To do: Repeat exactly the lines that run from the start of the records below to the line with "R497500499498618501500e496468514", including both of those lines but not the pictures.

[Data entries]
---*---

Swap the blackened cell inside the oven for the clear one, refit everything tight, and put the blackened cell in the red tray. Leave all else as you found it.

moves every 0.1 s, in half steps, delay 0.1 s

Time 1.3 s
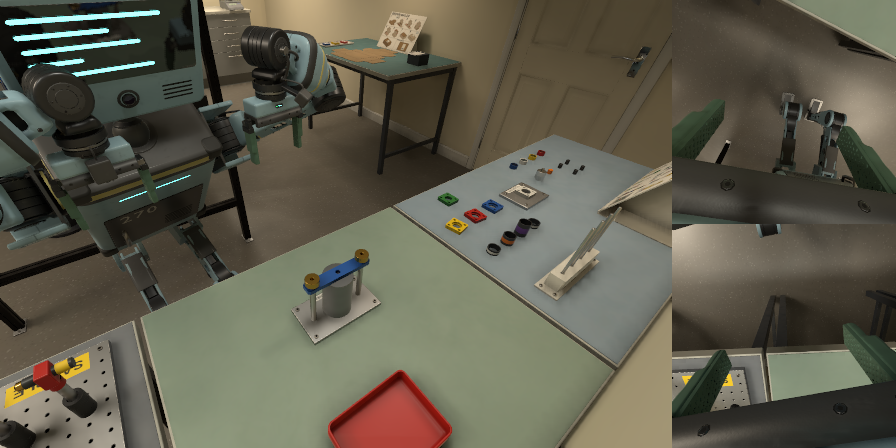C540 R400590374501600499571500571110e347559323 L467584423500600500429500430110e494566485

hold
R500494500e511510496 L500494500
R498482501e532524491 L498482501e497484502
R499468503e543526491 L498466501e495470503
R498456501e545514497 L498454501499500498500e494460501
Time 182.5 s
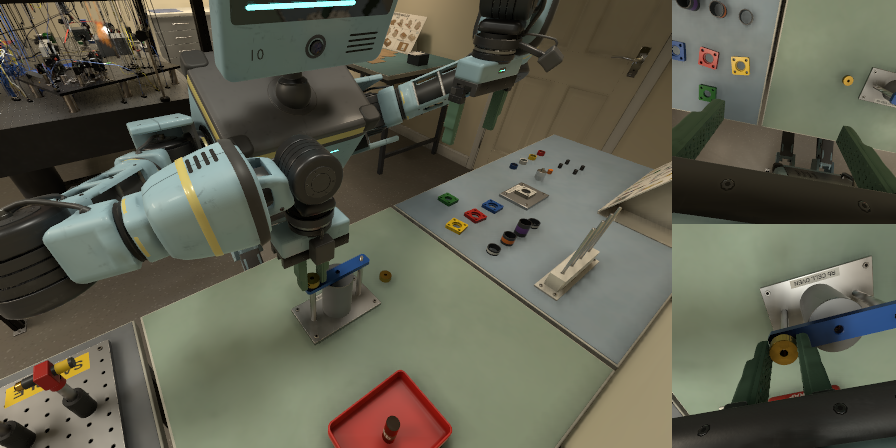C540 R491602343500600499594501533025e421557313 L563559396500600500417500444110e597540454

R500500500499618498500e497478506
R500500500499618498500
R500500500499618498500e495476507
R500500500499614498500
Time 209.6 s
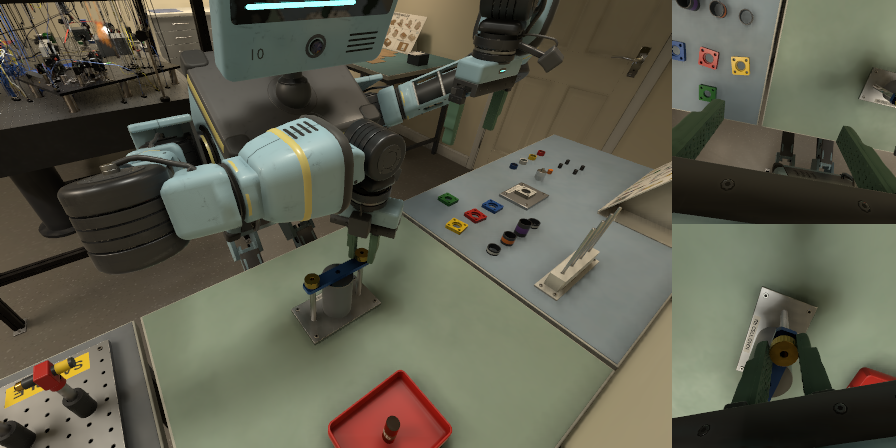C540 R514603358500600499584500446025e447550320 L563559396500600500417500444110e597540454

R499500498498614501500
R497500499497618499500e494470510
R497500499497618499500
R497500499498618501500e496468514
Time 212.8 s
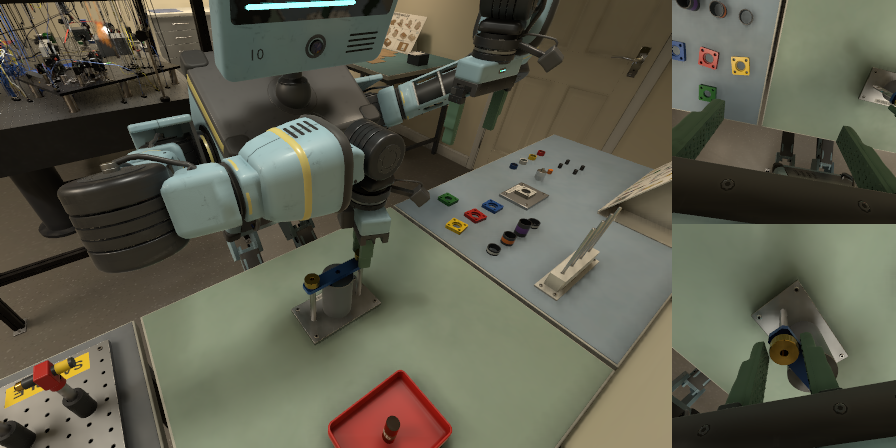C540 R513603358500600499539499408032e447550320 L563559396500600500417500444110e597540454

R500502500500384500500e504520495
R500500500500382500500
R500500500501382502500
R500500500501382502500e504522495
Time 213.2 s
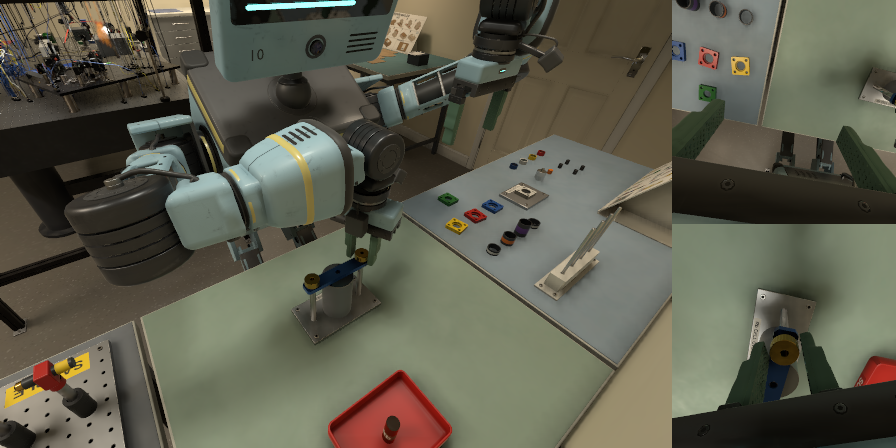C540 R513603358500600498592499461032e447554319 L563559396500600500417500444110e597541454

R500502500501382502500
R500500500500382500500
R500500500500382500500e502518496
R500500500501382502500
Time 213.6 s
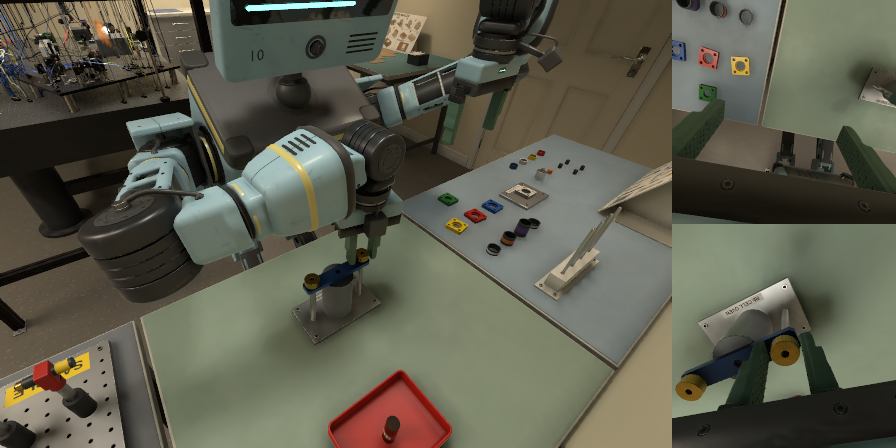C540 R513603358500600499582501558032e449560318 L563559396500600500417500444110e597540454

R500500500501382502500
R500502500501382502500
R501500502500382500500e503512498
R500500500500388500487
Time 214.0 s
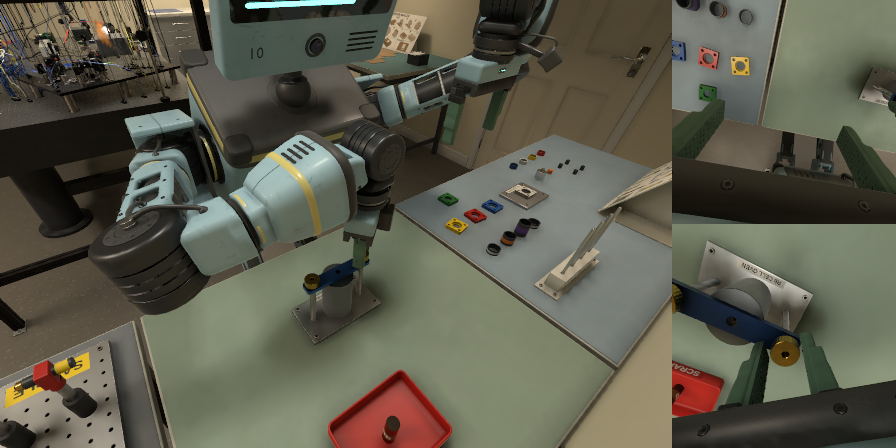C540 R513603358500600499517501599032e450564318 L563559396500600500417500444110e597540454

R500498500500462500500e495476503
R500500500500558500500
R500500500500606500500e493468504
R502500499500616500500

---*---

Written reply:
Swap the blackened cell inside the oven for the clear one, refit everything tight, and put the blackened cell in the red tray. Leave all else as you found it.

moves every 0.1 s, in half steps, delay 0.1 s

Time 1.3 s
C540 R400590374501600499571500571110e347559323 L467584423500600500429500430110e494566485

hold
R500494500e511510496 L500494500
R498482501e532524491 L498482501e497484502
R499468503e543526491 L498466501e495470503
R498456501e545514497 L498454501499500498500e494460501
Time 182.5 s
C540 R491602343500600499594501533025e421557313 L563559396500600500417500444110e597540454

R500500500499618498500e497478506
R500500500499618498500
R500500500499618498500e495476507
R500500500499614498500
Time 209.6 s
C540 R514603358500600499584500446025e447550320 L563559396500600500417500444110e597540454

R499500498498614501500
R497500499497618499500e494470510
R497500499497618499500
R497500499498618501500e496468514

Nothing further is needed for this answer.